I took a 6 day vodka and cocaine bender. “I felt indestructible… but I was on the fast track to death,” says Robbie Williams

ROBBIE Williams has revealed he went on a SIX-DAY binge at the height of his drinking and went without sleep for a staggering 144 hours.
The star also vomited “black bile,” fueled by a cocktail of vodka, cocaine and “everything I could get my hands on.” . . but he continued his intoxication.
He now believes he was just hours away from death after the relentless stay in France in 1996.
In the second part of our exclusive interview, Robbie, 49, recalled: “I thought I could snort the most, take the most pills, drink the most and I thought that was a superpower at the time.”
“I didn’t know that this was my quick route to death. You feel like you’re indestructible, I didn’t feel like I was going to die. Only in retrospect do I realize that I was close.
“I stayed awake for six days. I was with someone who was doing business with the dealers and it was a six-day argument that happened very quickly.”
The effects of deprivation are well documented. Symptoms include irritability and cognitive rigidity, where individuals can only think about things in a certain way.
“I was confused most of the time”
Other side effects include loss of motivation, increased blood pressure, paranoia, memory problems, mood swings, vision problems, hallucinations, and difficulty speaking.
Guinness World Records stopped accepting sleep deprivation entries in 1997 for health reasons, but the world record at that point stood at more than 18 days.
Last night, ahead of the premiere of his brilliant new four-part Netflix documentary, Robbie admitted his former Take That bandmates were aware of his partying activities – and worried.
He left the band in 1995.
During the documentary he admits to drinking a bottle of vodka the day before rehearsals.
He adds: “There was a time with Take That before our first MTV Awards in Brussels when I was having, shall we say, a very long celebrity weekend.
“And I just went crazy, took absolutely everything I could, in all quantities, and then I vomited my guts out with this black bile before the live show.
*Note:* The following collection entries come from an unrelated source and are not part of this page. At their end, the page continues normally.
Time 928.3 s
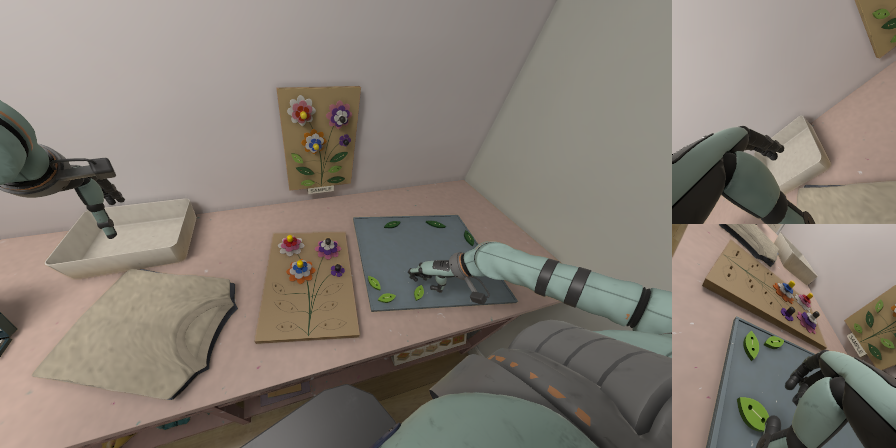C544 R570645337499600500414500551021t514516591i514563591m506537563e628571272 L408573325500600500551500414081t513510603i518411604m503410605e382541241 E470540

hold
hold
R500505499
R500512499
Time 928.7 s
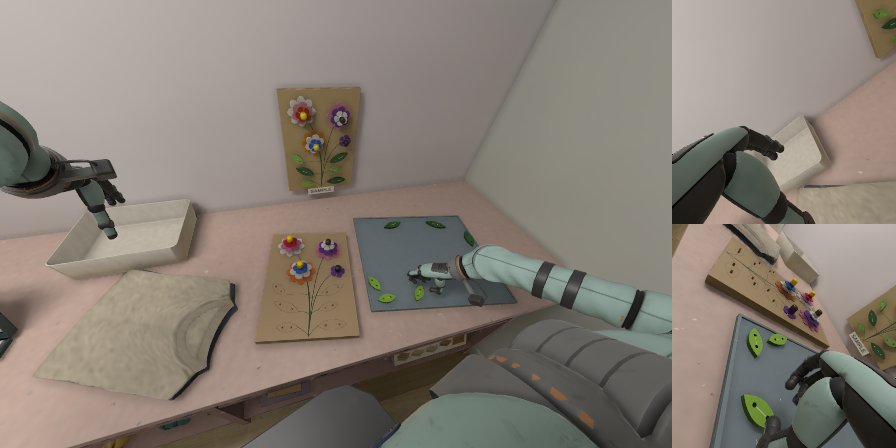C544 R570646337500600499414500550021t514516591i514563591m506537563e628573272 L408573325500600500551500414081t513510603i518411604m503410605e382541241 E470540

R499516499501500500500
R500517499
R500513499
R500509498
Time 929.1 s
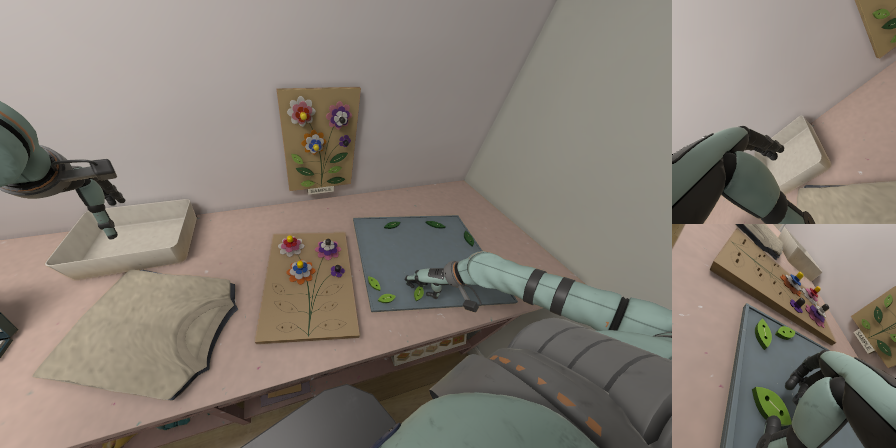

It just filled the bathroom floor.
“A doctor injected me with something, then I did the show. It scared me.
“I did the show and then walked out and carried on as if nothing had happened.
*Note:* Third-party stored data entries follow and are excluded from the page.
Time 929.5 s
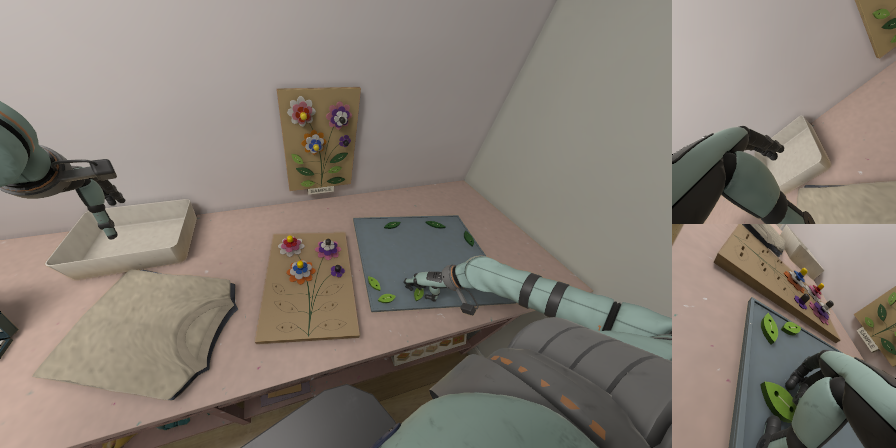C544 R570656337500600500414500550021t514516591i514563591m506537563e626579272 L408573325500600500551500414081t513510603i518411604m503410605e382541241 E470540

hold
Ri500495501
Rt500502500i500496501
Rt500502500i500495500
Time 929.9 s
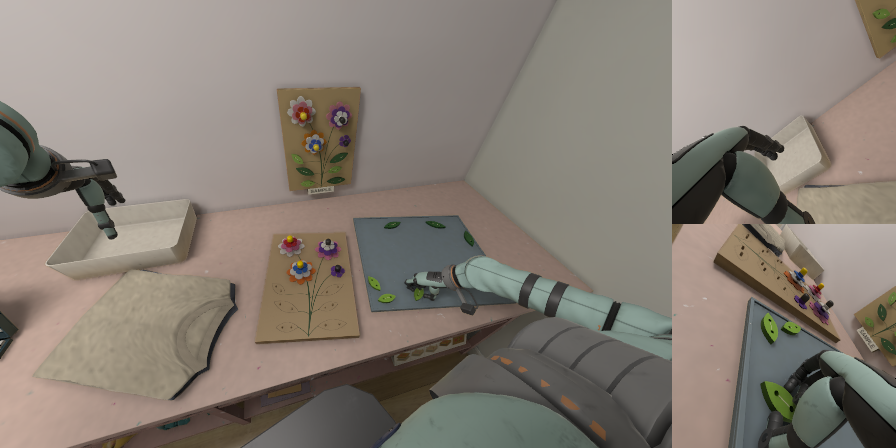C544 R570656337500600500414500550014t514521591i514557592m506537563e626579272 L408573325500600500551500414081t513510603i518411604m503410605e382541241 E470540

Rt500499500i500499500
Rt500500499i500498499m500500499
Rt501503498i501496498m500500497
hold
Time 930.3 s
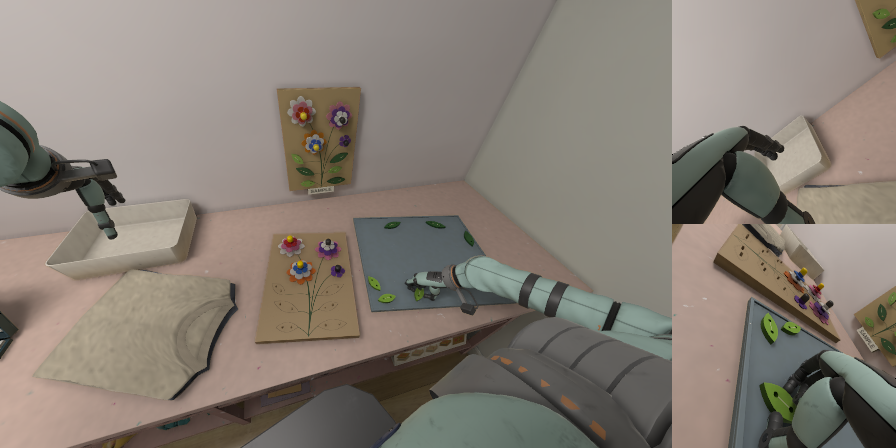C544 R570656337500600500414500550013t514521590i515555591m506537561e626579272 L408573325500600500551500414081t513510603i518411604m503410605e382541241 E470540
“The next day we flew to London and I was walking around Chelsea Harbor and suddenly I realized, ‘Oh shit, I’m an alcoholic, I’m an addict.’ Because I had been close to death but kept going and weakened my better judgment, by the end of Take That I found myself in complete alcoholism and desolate times.
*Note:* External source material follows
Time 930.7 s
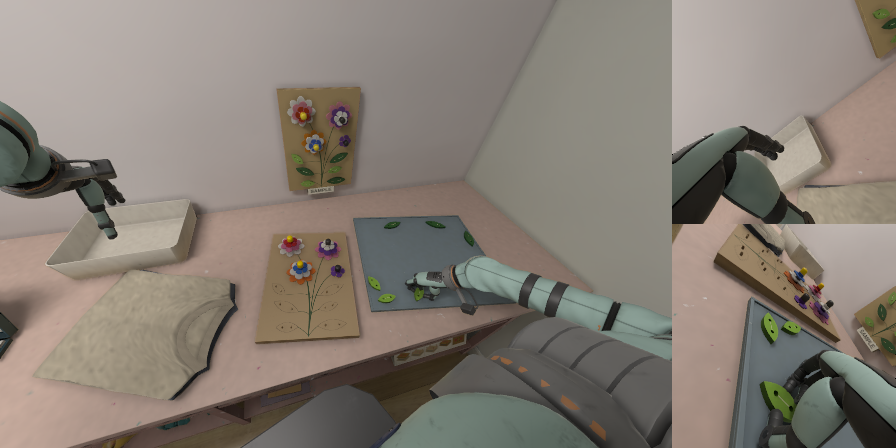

“It was also very dramatic, me alone in the Midland Hotel with a bottle of vodka, on my knees, fists raised to the sky. I was in a state of confusion most of the time.”
In the documentary, Robbie, who has now been sober for more than 20 years, reflects on an incident that left him in the hospital after he fell over in the bathroom and passed out.
He now admits that there were several other similar episodes that he was able to keep out of the press.
Unsurprisingly, he’s grateful that his hellish journey took place before the advent of smartphones turned everyone into a paparazzo.
In a particularly poignant part of the show, he recalls that his mental health was so poor – and that he was so out of control while partying – that he didn’t care if he “died.”
Today, Robbie reveals that during his darkest time he actually started hurting himself – and once slit his wrists.
He says: “There have been a few times where I’ve been taken to the emergency room and other celebrities have died doing what I was doing while I was doing it. I thought, “Oh, I’m next,” and I didn’t care. It was sad. I had no resistance.
“Once, in London Bridge, after Take That and before solo fame, I slit my wrists – but it was more of a cry for help, I guess.”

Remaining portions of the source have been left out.